The Prairie Fire crabapple tree right outside my kitchen window is in full bloom . It is quite a sight and smells delightful.
Apparently, we are not the only ones that are enjoying the tree. After two days of rain, snow and freezing temperatures, we were outside Sunday enjoying the sunshine when we noticed a distinct humming sound coming from the tree. A closer examination revealed that the tree was loaded with honeybees and a few random bumblebees.
We stood and admired these amazing creatures for the longest time, just watching them go about their business of collecting pollen.
I was most fascinated by seeing the yellow pollen carried by the bees. Worker bees have specialized hind legs for collecting and carrying pollen. The bee collects the pollen by scraping it off flowers and then transferring it to the pollen basket area of its hind legs.
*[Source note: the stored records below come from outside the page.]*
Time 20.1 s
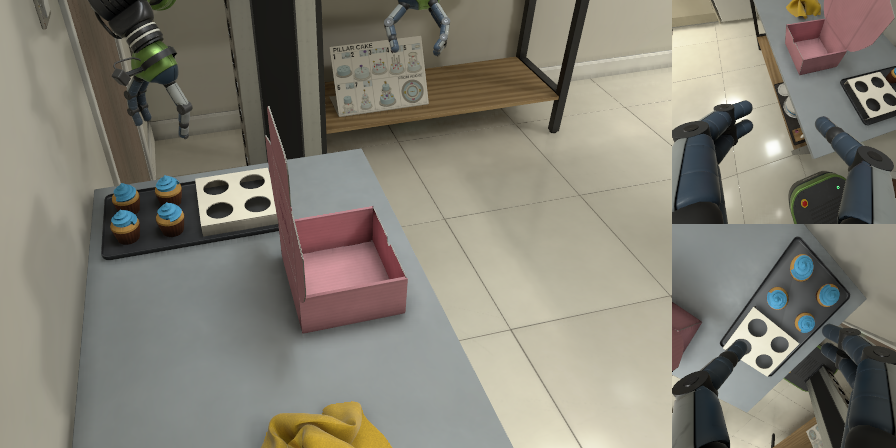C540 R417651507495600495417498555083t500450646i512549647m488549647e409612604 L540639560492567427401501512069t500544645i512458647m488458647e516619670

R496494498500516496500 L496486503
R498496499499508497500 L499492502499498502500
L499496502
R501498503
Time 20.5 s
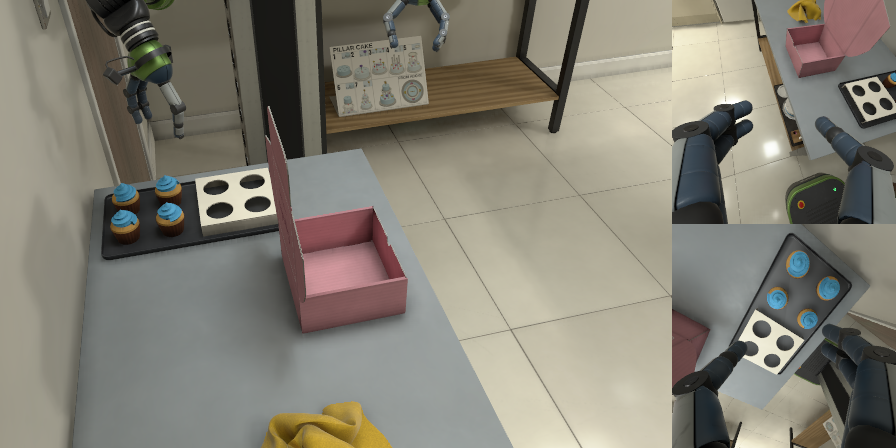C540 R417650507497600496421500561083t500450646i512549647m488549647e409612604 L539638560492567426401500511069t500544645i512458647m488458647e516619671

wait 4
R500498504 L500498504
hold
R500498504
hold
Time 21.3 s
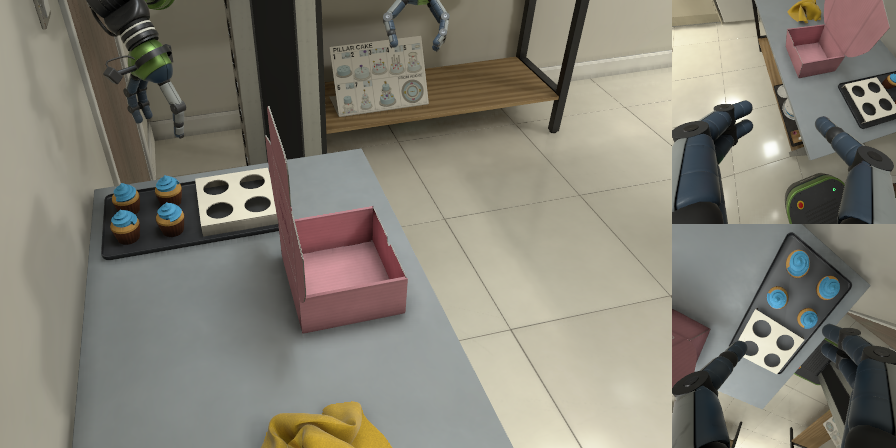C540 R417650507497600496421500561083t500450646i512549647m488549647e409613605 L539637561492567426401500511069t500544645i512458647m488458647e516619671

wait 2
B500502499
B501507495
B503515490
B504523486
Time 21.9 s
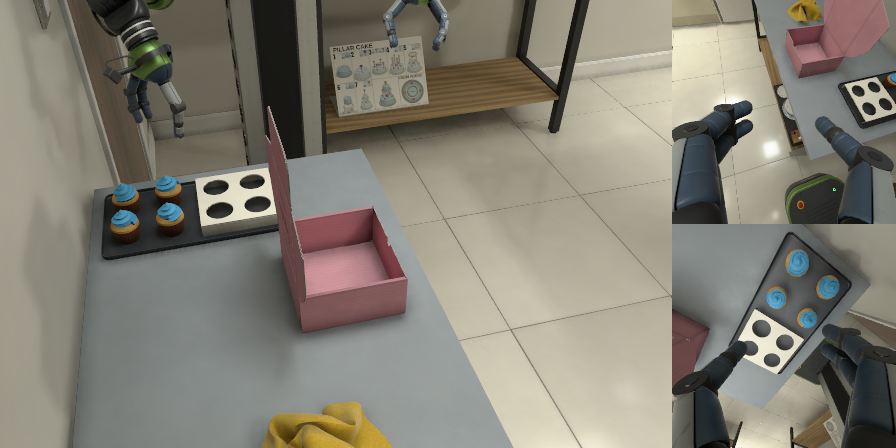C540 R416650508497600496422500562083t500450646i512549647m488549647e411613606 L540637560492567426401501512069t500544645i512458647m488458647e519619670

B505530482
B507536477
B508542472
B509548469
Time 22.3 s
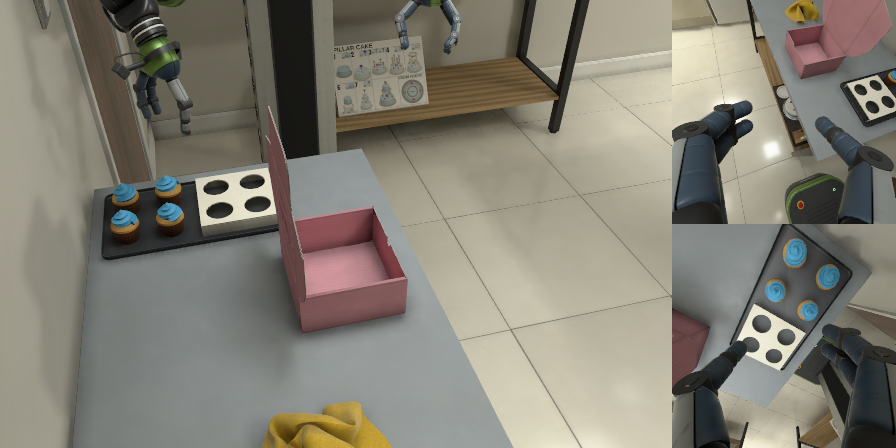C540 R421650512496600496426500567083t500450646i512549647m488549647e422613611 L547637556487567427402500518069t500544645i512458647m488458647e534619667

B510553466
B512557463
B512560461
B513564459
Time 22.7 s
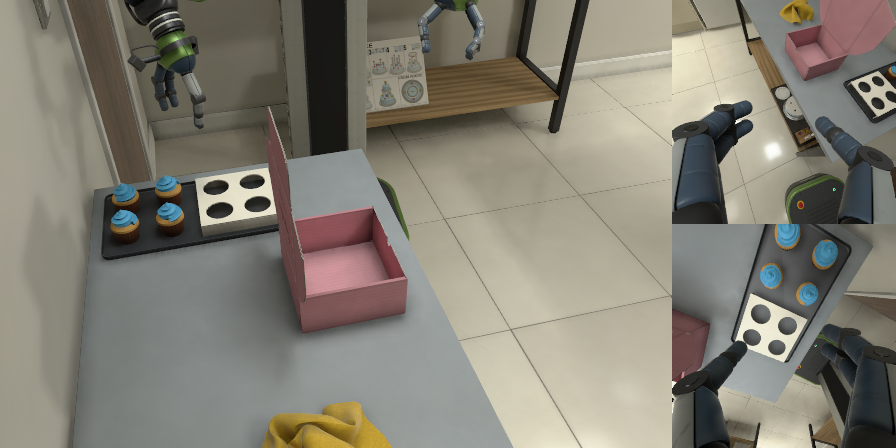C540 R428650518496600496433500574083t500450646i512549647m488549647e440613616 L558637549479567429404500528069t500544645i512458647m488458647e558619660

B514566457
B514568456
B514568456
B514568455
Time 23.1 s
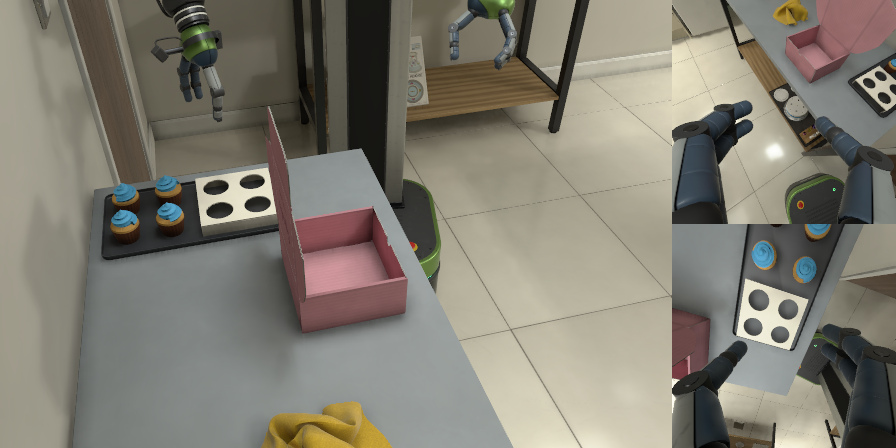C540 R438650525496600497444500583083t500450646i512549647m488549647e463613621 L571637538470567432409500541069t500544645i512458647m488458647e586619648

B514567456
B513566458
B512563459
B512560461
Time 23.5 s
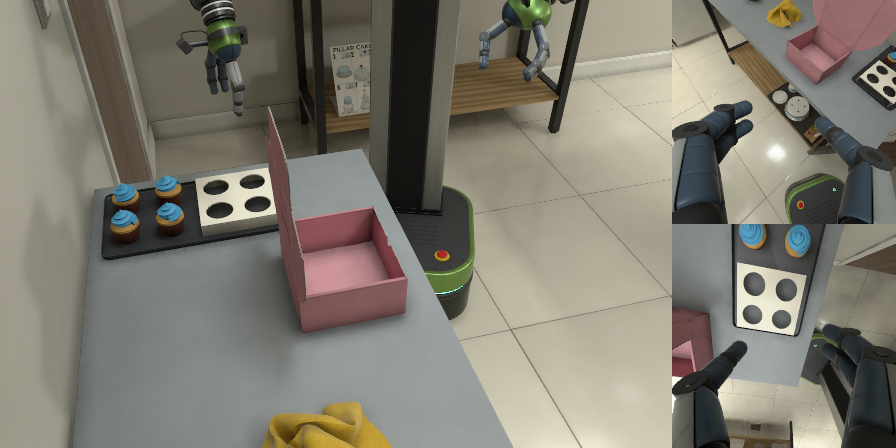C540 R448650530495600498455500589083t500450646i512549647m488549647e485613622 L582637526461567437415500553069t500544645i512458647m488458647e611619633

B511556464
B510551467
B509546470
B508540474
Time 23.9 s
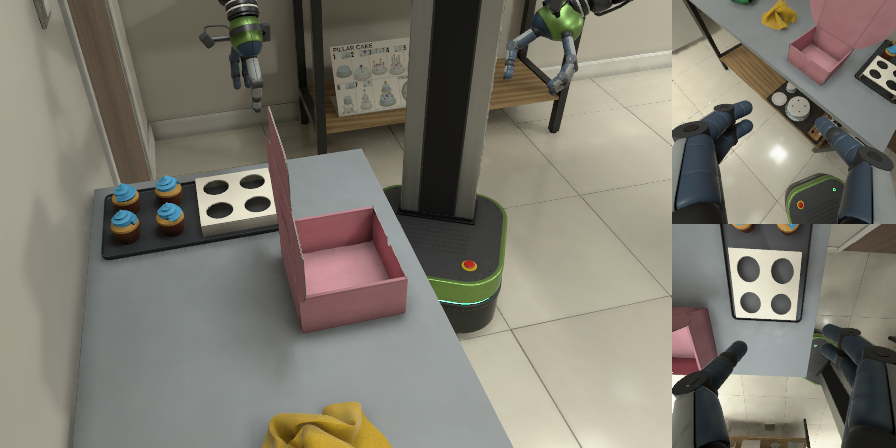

Once a bee’s pollen baskets are full, she returns to the hive to deposit the pollen into a cell. The hive bees then pack the pollen and cap it with honey for winter.
Of the numerous pictures I took of the bees buzzing around the crabapple tree, this one is my favorite. It captures the determination of the worker bee, with her beating wings and her loaded pollen baskets heading in to work another blossom.
The idea of having honeybees was unnerving to me at first because I was concerned about having too many bees around. And since getting the bees, we have definitely noticed an increase in the number of bees around the gardens, trees and in the alfalfa field. The crabapple tree has never been loaded with honeybees like it was on Sunday. Honeybees are not aggressive, however, and instead of being nervous about having more bees around, I find myself seeking out these amazing creatures to observe them.
If you have any interest at all in bees, take the time to learn about these important pollinators. Maybe even get your own hive! You will not be disappointed.